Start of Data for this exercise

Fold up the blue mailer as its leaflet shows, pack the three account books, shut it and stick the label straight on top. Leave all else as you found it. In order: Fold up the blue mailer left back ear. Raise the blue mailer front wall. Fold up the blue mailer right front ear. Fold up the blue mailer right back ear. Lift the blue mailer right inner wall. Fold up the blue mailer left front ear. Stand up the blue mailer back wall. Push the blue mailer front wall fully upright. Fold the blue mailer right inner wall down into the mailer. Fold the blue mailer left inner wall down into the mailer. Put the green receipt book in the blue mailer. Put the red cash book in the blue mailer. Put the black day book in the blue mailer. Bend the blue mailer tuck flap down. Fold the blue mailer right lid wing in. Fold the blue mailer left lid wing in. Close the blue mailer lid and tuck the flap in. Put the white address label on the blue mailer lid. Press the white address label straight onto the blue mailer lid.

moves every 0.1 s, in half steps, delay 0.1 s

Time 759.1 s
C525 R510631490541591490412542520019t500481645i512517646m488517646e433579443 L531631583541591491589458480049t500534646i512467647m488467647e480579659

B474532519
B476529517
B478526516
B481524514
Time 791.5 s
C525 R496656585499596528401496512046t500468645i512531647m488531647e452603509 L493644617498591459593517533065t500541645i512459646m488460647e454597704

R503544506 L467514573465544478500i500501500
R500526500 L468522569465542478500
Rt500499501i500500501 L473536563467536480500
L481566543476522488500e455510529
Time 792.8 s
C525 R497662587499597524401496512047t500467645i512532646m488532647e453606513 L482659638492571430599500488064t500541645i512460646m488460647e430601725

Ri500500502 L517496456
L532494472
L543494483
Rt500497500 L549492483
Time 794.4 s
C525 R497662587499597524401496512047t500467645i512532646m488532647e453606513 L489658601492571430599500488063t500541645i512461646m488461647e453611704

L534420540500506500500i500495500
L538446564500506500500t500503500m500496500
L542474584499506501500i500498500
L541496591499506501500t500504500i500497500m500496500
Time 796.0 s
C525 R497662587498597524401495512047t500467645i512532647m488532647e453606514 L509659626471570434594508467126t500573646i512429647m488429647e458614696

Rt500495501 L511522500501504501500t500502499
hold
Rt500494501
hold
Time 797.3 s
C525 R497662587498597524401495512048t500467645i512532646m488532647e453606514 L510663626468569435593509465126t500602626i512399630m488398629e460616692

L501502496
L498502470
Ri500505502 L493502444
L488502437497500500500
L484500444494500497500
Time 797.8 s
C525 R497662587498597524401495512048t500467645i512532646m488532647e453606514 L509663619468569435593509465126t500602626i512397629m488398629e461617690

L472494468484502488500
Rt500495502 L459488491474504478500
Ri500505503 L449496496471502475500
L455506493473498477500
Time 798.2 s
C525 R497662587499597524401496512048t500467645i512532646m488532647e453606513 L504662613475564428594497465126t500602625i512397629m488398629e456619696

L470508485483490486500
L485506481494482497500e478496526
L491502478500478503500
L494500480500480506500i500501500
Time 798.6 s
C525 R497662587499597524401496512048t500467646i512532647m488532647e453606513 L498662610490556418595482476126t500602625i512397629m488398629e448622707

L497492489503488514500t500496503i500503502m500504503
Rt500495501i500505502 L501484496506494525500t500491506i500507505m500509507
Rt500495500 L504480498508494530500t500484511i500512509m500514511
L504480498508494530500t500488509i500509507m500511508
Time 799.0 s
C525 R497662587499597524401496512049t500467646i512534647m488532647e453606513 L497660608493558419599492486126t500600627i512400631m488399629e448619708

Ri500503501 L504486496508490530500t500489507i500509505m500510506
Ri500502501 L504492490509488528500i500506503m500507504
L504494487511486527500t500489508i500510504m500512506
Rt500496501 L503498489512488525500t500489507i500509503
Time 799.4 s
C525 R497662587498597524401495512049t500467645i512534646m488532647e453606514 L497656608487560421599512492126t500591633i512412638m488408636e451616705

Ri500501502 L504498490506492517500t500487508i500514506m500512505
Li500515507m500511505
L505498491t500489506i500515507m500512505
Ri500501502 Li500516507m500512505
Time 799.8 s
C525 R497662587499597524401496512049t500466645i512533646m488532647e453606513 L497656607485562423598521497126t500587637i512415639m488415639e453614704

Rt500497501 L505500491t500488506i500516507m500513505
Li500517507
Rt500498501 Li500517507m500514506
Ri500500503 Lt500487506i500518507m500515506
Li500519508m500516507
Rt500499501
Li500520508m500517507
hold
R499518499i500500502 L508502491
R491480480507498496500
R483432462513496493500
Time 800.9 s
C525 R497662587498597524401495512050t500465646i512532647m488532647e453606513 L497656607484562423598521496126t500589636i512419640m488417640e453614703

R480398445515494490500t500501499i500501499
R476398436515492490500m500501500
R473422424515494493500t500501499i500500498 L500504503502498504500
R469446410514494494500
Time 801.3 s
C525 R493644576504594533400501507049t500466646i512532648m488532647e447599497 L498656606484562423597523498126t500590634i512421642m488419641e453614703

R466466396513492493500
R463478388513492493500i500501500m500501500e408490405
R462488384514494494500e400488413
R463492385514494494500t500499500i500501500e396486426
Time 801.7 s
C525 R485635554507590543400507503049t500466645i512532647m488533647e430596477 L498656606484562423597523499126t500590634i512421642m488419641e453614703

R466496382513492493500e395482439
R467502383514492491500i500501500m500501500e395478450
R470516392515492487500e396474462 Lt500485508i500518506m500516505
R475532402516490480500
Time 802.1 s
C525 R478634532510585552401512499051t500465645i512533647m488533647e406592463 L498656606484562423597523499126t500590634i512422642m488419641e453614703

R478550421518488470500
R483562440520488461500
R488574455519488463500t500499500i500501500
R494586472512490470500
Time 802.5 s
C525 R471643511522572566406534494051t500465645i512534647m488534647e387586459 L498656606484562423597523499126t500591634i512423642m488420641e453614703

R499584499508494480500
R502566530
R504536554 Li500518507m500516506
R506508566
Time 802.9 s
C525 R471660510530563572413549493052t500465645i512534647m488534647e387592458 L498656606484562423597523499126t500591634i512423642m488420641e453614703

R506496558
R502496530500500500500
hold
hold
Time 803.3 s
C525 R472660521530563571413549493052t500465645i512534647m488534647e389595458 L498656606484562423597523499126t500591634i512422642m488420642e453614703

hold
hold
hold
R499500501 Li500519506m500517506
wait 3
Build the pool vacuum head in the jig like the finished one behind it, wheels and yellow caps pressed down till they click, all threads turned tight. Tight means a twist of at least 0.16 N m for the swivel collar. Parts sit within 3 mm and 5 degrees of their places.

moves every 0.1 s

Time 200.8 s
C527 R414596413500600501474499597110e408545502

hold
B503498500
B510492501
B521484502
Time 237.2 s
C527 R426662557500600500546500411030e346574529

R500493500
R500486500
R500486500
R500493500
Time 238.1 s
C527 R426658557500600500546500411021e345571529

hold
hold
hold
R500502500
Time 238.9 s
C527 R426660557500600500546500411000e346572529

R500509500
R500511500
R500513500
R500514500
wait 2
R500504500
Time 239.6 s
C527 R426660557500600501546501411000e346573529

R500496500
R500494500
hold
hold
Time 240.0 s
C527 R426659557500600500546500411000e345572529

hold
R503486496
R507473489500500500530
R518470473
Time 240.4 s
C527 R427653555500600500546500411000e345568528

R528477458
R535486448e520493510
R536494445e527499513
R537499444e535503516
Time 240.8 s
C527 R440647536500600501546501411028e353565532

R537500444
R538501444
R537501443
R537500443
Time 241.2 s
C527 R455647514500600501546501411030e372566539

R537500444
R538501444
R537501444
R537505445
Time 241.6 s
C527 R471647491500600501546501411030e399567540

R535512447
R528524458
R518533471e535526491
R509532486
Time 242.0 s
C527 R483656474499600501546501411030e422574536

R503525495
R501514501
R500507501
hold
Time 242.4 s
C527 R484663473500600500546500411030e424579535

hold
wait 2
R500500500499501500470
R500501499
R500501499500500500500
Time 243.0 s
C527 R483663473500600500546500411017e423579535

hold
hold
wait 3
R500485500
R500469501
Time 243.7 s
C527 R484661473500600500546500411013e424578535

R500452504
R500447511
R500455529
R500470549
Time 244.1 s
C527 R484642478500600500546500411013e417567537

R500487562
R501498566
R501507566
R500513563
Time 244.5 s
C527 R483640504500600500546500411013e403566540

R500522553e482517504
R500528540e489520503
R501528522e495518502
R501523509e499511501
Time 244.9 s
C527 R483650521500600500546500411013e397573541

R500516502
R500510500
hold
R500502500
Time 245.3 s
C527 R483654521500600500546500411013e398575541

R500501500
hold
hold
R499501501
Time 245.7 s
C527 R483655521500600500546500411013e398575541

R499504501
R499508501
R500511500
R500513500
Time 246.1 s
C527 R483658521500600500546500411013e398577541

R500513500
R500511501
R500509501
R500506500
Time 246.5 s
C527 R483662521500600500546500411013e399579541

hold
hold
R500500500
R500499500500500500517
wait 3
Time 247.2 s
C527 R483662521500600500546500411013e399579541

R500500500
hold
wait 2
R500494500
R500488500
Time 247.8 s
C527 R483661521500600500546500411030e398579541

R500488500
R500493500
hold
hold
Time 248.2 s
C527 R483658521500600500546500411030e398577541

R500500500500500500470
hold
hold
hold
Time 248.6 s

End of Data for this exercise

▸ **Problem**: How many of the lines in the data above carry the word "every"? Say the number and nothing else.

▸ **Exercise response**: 2